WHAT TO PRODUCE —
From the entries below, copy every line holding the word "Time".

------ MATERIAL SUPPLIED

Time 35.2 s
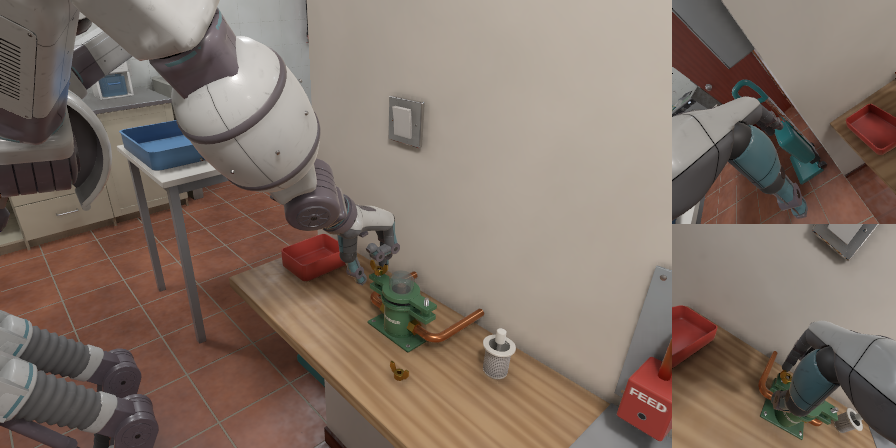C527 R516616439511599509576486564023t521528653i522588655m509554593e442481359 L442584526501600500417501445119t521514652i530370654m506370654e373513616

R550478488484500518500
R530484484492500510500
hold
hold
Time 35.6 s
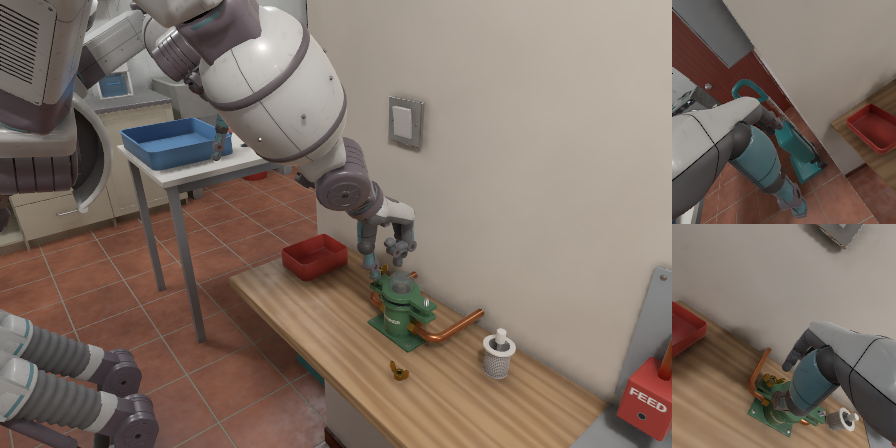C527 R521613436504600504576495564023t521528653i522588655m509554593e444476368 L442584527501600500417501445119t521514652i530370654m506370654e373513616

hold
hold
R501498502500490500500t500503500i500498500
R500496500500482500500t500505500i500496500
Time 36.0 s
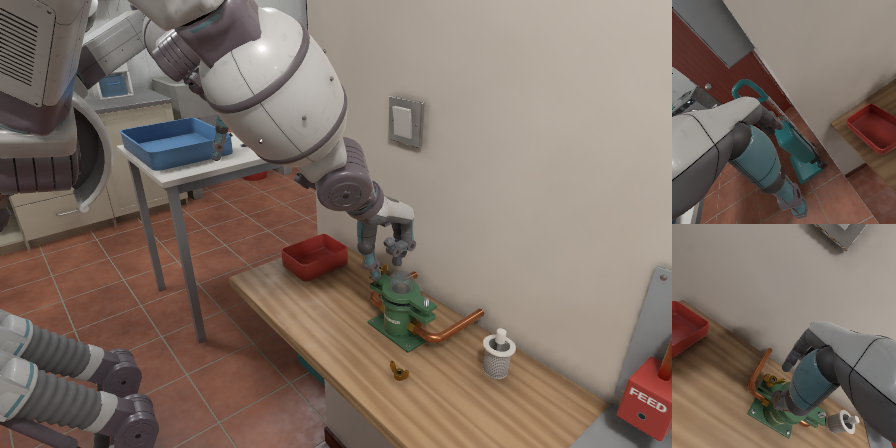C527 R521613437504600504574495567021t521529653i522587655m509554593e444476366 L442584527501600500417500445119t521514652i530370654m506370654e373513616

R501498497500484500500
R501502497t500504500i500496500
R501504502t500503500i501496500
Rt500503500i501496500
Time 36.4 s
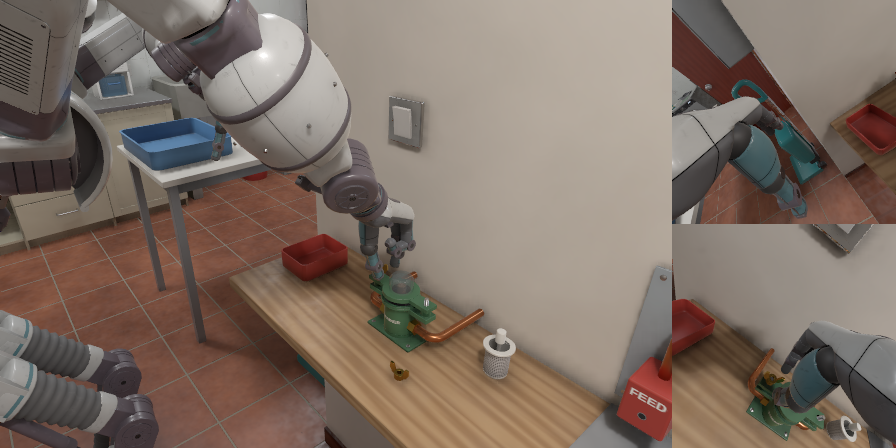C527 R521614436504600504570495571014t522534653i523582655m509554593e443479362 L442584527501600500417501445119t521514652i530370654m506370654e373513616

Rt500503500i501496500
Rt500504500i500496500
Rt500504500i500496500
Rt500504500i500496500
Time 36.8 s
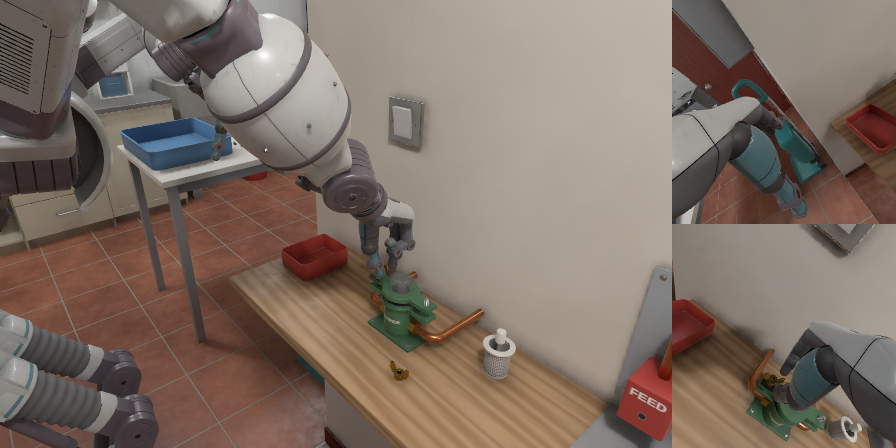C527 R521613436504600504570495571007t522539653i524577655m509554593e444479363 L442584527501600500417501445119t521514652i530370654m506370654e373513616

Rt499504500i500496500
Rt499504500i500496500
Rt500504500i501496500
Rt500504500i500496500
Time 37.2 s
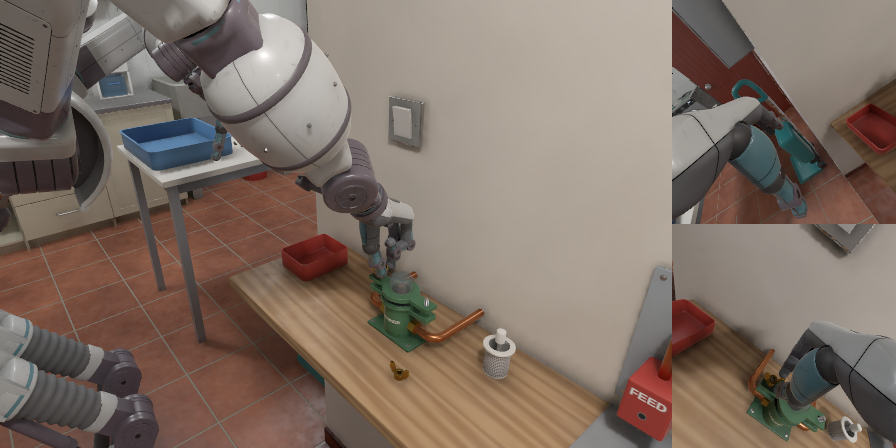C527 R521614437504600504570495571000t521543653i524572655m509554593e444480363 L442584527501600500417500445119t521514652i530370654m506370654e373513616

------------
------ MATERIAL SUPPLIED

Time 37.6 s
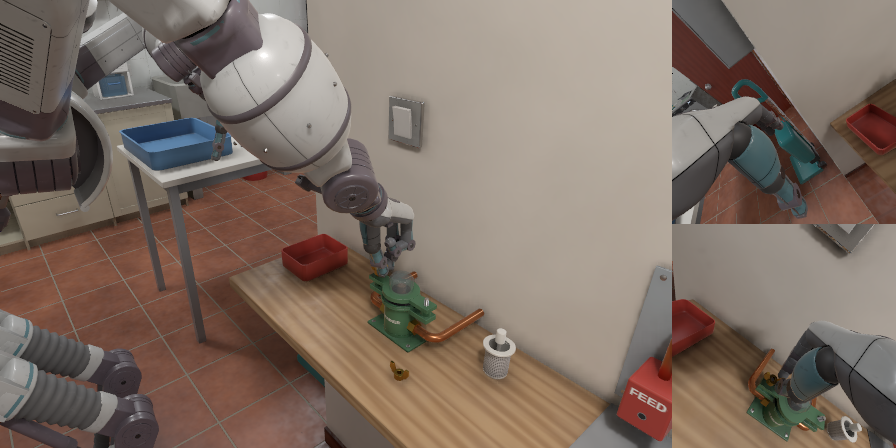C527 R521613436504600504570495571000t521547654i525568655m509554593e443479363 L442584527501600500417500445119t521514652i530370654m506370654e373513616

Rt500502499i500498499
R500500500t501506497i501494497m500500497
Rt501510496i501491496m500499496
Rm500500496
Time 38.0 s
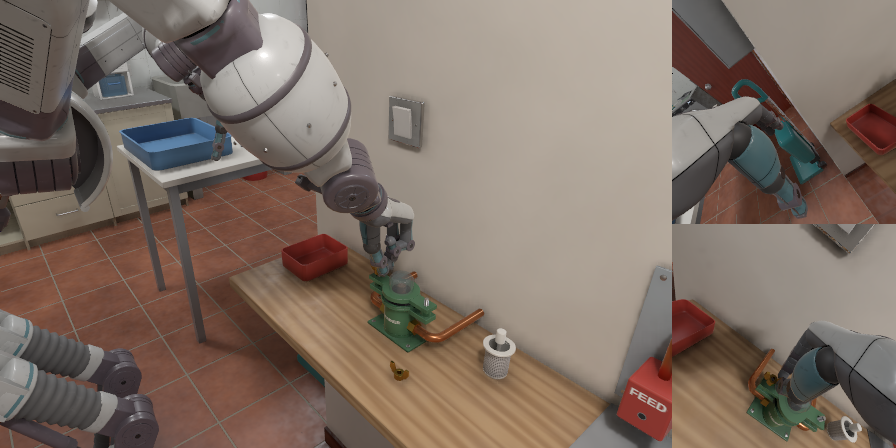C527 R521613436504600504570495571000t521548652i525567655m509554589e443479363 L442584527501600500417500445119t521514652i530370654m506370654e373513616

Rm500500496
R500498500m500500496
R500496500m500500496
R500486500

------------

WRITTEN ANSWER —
Time 35.2 s
Time 35.6 s
Time 36.0 s
Time 36.4 s
Time 36.8 s
Time 37.2 s
Time 37.6 s
Time 38.0 s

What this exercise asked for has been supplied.